The Major's Wife - Page 73

She shook her head. The thought of people fearing Seth was ludicrous.

“That’s why I’m in Washington, Millie. When my commanding officer heard Major Parker was traveling out here...” Her friend shook his head. “Hell, every fort sent representation to be here. They knew he’d get something done. He fights for what he believes in, and Millie...I saw how he feels about you.”

An inkling of hope sprang up inside her. Seth did love her, and she had to find a way to make him understand why she’d done what she had.

Martin shook his head. “No, Millie,” he said. “It’s no good. He loves you, I saw that, but when he learns what you and Rosemary did...”

Millie lifted a hand, ran a finger along the scar on Martin’s cheek. It went from the edge of his nose to his ear. Used to it, she hadn’t noticed it for years. Until right now, recalling he’d gotten it from a branch when he’d jumped in the river to save Rosemary from drowning herself. “Martin,” she whispered. “I did it for the baby.”

His eyes narrowed. “Rosemary’s threats again.” He grabbed her shoulders then. “Millie, when are you going to realize she will never hurt herself? Others, yes. Herself, no.”

“I do know that, Martin,” she said. “Now. And it’s more frightening than ever. I’m doing all this for the baby.” Shaking her head, she whispered, “If I don’t protect it, who will?”

“Aw, hell,” Martin growled. “I’d rather be an Indian right now.”

* * *

Seth was about as close to losing his patience as he’d ever been. Pigheaded men had kept empty negotiations going deep into the evening, and that built his worries about Millie, ill and alone at the hotel, into mammoth proportions. Spinning at the sound of his name while entering the hotel lobby, he frowned at one of the men he’d just sat across the room from.

“Senator,” he said, once again moving forward.
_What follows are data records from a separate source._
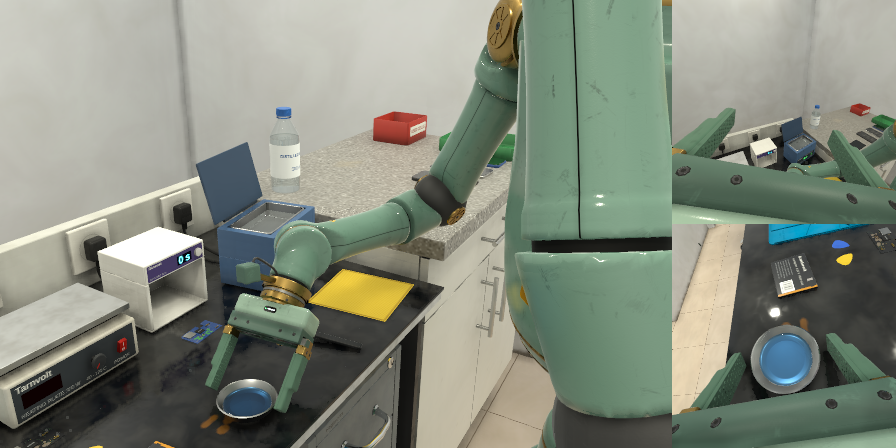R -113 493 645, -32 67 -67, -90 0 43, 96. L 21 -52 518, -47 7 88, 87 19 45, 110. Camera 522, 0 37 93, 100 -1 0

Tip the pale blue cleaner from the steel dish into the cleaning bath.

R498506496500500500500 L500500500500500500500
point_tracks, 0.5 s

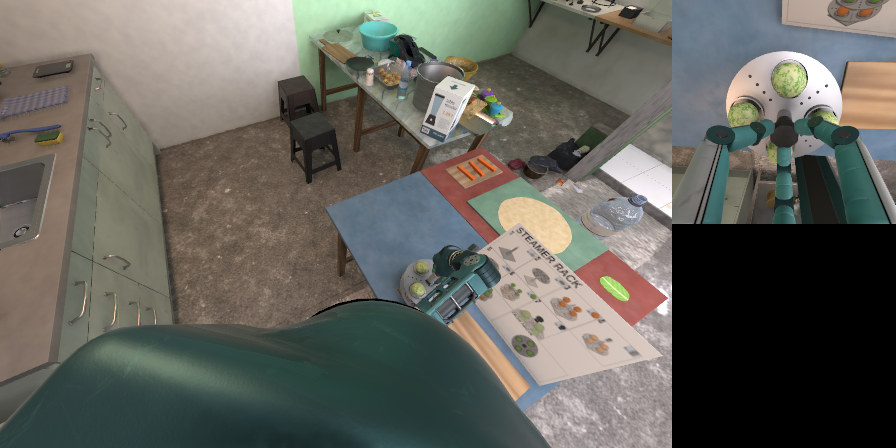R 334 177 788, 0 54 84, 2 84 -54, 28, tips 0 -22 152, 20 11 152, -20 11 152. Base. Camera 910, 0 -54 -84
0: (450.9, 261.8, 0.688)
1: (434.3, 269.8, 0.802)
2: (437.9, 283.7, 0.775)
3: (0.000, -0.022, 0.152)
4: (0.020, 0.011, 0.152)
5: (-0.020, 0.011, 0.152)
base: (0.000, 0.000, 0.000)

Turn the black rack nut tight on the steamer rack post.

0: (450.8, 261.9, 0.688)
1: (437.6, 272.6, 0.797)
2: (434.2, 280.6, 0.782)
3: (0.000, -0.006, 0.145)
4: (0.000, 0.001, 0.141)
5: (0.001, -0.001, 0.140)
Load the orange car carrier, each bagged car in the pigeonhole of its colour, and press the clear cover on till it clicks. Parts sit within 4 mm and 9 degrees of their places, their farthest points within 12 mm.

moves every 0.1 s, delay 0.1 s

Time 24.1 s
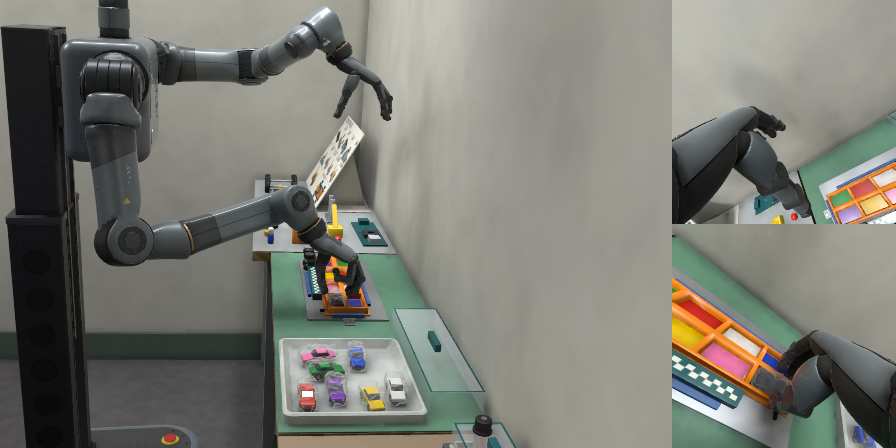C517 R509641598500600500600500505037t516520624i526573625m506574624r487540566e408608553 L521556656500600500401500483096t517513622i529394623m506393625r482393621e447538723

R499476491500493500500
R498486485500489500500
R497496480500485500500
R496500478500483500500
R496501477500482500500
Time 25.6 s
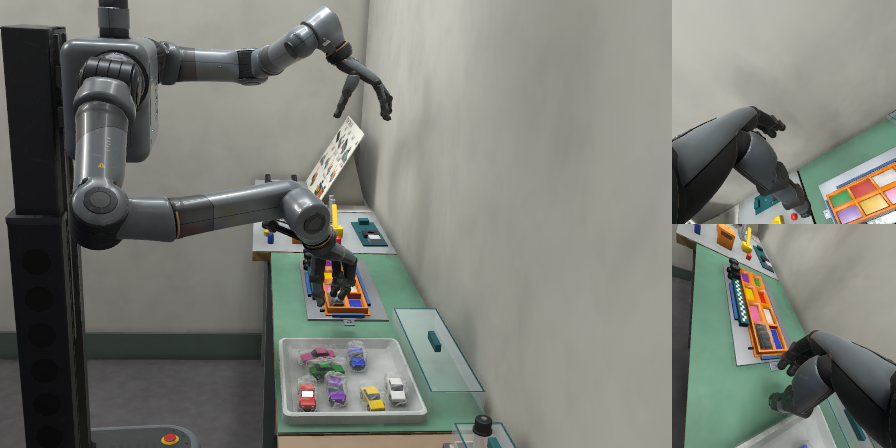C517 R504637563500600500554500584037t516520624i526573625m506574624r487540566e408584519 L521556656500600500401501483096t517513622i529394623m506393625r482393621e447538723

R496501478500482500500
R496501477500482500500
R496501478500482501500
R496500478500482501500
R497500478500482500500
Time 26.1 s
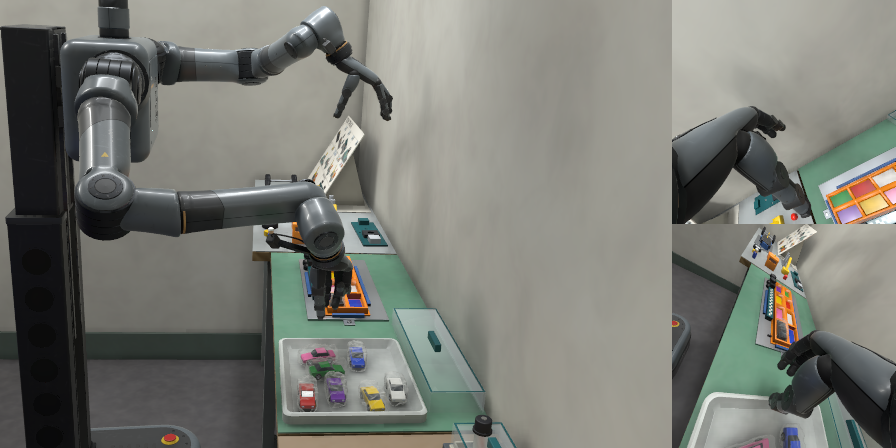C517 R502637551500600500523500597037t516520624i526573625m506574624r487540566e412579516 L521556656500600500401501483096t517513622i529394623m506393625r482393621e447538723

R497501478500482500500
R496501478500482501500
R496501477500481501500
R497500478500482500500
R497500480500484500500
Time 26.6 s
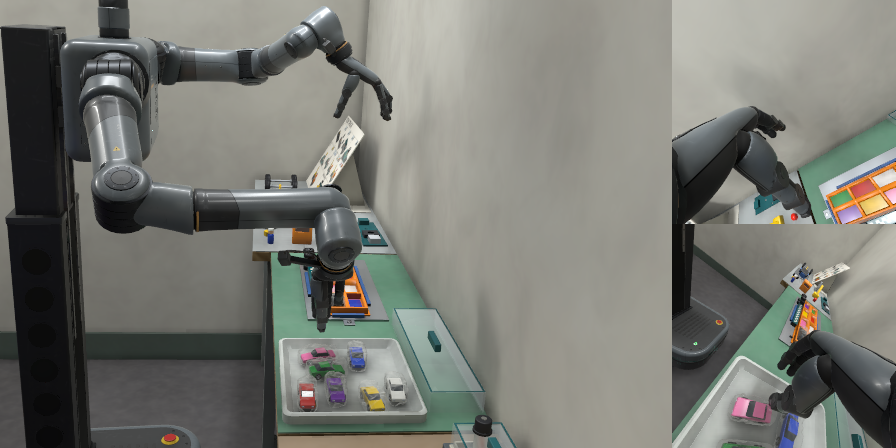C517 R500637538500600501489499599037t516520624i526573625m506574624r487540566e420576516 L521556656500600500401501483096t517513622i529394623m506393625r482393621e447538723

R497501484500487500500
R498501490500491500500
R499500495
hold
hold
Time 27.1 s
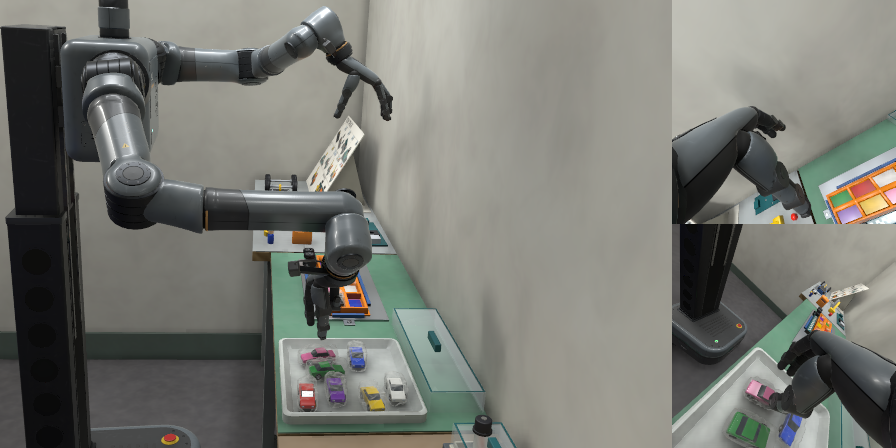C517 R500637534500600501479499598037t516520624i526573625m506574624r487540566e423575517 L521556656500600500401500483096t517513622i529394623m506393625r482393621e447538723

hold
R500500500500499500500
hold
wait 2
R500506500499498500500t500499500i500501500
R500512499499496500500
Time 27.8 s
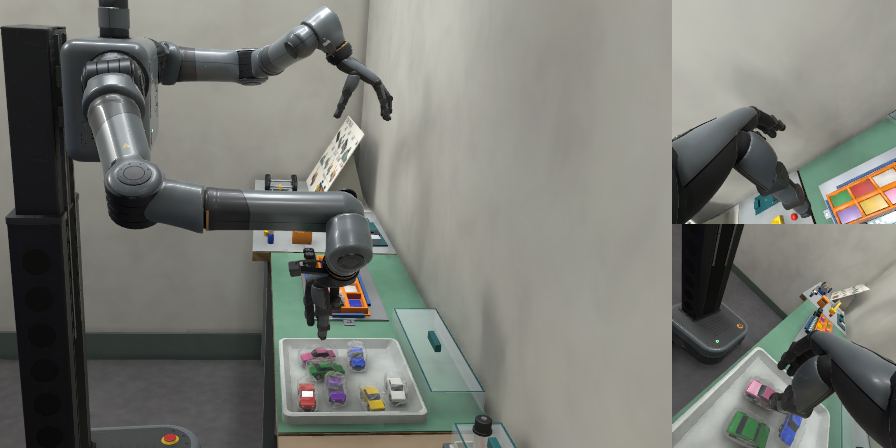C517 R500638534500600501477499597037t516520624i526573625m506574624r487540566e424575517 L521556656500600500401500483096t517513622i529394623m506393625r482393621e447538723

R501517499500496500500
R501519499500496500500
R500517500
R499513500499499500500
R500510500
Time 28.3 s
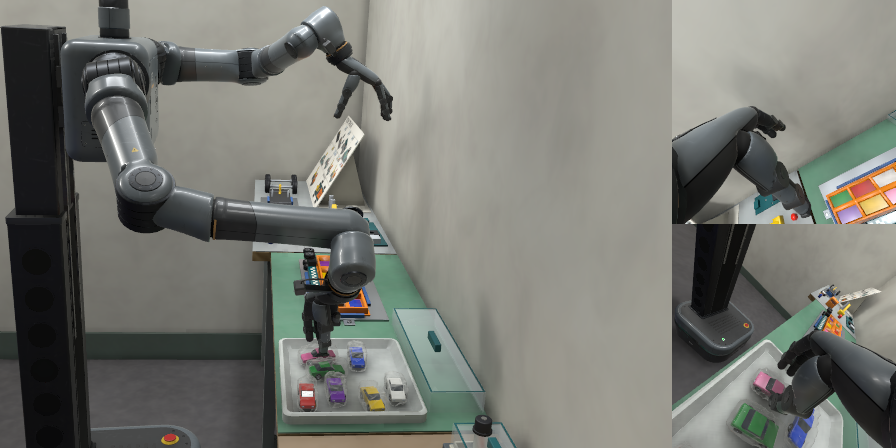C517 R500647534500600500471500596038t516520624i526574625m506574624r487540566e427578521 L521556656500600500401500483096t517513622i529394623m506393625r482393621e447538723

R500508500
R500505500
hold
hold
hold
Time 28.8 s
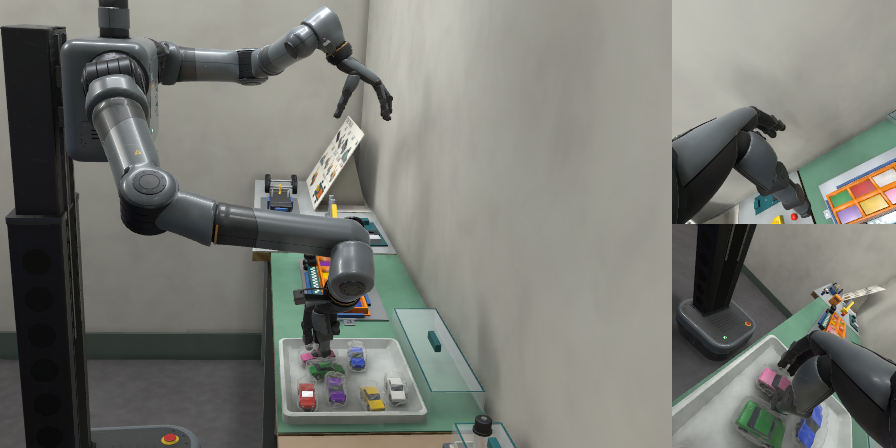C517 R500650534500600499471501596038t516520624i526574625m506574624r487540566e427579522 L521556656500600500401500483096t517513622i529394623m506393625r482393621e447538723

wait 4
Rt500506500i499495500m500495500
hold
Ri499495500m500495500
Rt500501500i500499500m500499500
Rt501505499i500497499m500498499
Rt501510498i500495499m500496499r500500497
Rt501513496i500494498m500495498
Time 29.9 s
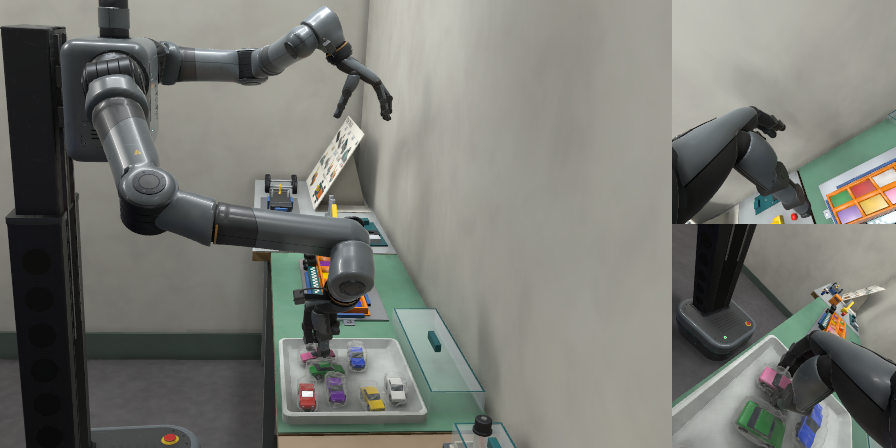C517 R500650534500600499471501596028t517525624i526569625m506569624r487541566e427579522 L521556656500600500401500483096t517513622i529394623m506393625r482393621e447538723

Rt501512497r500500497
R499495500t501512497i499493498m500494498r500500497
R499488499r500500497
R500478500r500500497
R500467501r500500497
“May I talk to you for a moment, Major?”

His patience was stretched, threatening to snap, but Seth held rein on it and gave a nod.

“Thank you,” the portly man said, gesturing toward a more secluded area.

The lobby was empty, yet Seth followed Louis McPhalen to stand next to the wall, and waited. He wasn’t a close acquaintance of the man, but knew who he was because he’d been receiving congratulations the last few days. It seemed the man’s son had just been born a week or so ago, and hearing it had Seth once again wondering about a family. Children.

“I’m glad a partial agreement was reached this evening,” the senator said, wiping at the sweat gathering over brows as red as the hair on his head.

“I just hope you and the rest of Congress will come to a full agreement soon,” Seth replied, glancing toward the stairs.

“We will,” the man said. “I’ll go above and beyond to see it happens.”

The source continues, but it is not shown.